The “Camel” is a favorite maneuver named for large humped animals. It is defined as “a spin performed in an arabesque (I’m not making this word up!) position.” In summer months it is frequently performed by hardy desert nomads, balanced atop the humps, whose owners also spin with one leg extended forward and the other backward. But that’s because the sand is too hot. In winter the camel is performed by people trained in special Afghani camps. While skating on box cutters, four skaters glide undetected past security, and simultaneously perform Death Spirals around the Axis of Evil. The camel has never been successfully landed–or even positively identified–on air traffic control radar.
Here are some other skating moves:
Spinron – refers to the diversion of Olympic funds to influence competition outcomes. This move is not scored by conventional means as the numbers never seem to add up.
Axel of Evil – any judge spinning out of control.
Death Spiral – spinning past security into any Olympic Venue.
Flip – the act of repeatedly changing one’s score. Used with “flop”.
Salchow – the name of skaters’ favorite fast food venue.
Toe Loop – skating with body piercings visible. Also called “Navel loop” and “Nose loop”.
Lutz – skating backwards away from any Olympic judging controversy.
Variations on the Lutz:
Klutz – a Jamaican skater paired with a skater of any other nationality.
Putz – French judge spinning in chair while the skaters warm-up.

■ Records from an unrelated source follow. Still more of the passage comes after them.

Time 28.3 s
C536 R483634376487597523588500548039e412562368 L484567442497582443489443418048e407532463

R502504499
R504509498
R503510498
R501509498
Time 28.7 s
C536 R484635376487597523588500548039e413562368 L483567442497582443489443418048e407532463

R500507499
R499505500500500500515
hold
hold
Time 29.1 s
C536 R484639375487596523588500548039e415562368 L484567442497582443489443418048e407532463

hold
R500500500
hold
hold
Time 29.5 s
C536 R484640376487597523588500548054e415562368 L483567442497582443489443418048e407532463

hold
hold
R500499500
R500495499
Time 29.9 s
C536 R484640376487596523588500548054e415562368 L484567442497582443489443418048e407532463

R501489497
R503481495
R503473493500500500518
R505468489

Smutz – off-ice maneuvers performed by IOC members and their guests.
Nutz – any maneuver performed on a hard icy surface while wearing thin blades on your feet while spinning wildly in front of thousands of people, nine of which who can ruin any hope of lucrative post-Olympics corporate product endorsement contracts.

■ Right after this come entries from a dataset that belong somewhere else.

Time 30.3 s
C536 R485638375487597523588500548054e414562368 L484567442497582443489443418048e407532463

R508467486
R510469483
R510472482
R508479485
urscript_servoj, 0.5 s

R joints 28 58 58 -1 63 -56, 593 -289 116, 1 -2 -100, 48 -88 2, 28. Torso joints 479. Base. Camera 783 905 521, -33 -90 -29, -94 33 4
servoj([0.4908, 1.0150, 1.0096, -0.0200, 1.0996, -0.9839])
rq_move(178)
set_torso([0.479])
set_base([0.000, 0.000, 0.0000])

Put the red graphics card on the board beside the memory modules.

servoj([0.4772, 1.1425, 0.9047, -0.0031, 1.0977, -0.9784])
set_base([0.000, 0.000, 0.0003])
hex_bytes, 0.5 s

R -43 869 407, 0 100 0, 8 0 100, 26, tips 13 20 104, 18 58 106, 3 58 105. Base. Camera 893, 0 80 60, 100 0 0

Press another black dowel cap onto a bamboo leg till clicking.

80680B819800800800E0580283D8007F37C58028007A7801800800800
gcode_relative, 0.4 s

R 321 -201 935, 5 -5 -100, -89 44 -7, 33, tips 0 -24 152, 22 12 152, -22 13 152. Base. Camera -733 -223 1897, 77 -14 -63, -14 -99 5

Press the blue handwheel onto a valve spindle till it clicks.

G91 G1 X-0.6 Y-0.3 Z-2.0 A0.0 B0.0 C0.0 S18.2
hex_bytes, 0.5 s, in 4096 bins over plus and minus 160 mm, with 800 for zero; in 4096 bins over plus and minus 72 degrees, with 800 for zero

Rutz – failed triple-Klutz resulting in deep nose trenches in ice.
Finally we have the most difficult and rewarding of all maneuvers. Invented in Utah, it is the
Quad Butz Rotation – performed by one man skating on thin ice between four wives and five houses over seven days. Requires immense stamina and dexterity with palm pilots.
If you couldn’t watch a spinning feat and feet in person you probably saw them at home on TV. And by “TV” I mean “commercials”. There were some excellent advertising competitions in 2002. Here’s a typical sample:
“Wipeout Accounting scores big with our customers. We navigate the financial gates of bookkeeping on the icy downhill course of auditing practices so you can cross the finish line of success without blowing-out the knees of your IRA. We show you how to wax the profit margins of defeat and speed to the bottom-line of your employees’ pension plans. At Wipeout Accounting we aim to take you to the high podium of financial reporting success so you can win the Golden Parachute medal of victory.”
But getting back to the skating, because Figure Skating is so prominent and because Salt Lake City achieved particular notoriety in all the controversy, I believe the skating event and the 2002 Games should be retroactively renamed to emphasize their true places in history. Here are some ideas I got by simply rearranging the letters in FIGURE SKATING:
URGING IT’S FAKE
U.S. TAKING GRIEF
FAKE GIG RUNS IT
And to memorialize Utah we can rearrange the letters in SALT LAKE CITY OLYMPIC GAMES to yield:
LET KEY POLYGAMISTS ACCLAIM
LIKE SALTY POLYGAMIST MECCA
CALMEST ICY POLYGAMIST LAKE
Well, that’s all the time we have for this announcer’s recap of the 2002 Mormon Winter Games. It’s time to dope up so we can tolerate Turin. In the torchlight of the $100 million profit and the Emmy award, SLOC has shown us the true meaning of the Olympic Games. And maybe all the steroid doses and the judging and bribery scandals are just sour grapes because in the final score it’s not whether you win or lose; it’s how you spin the flame.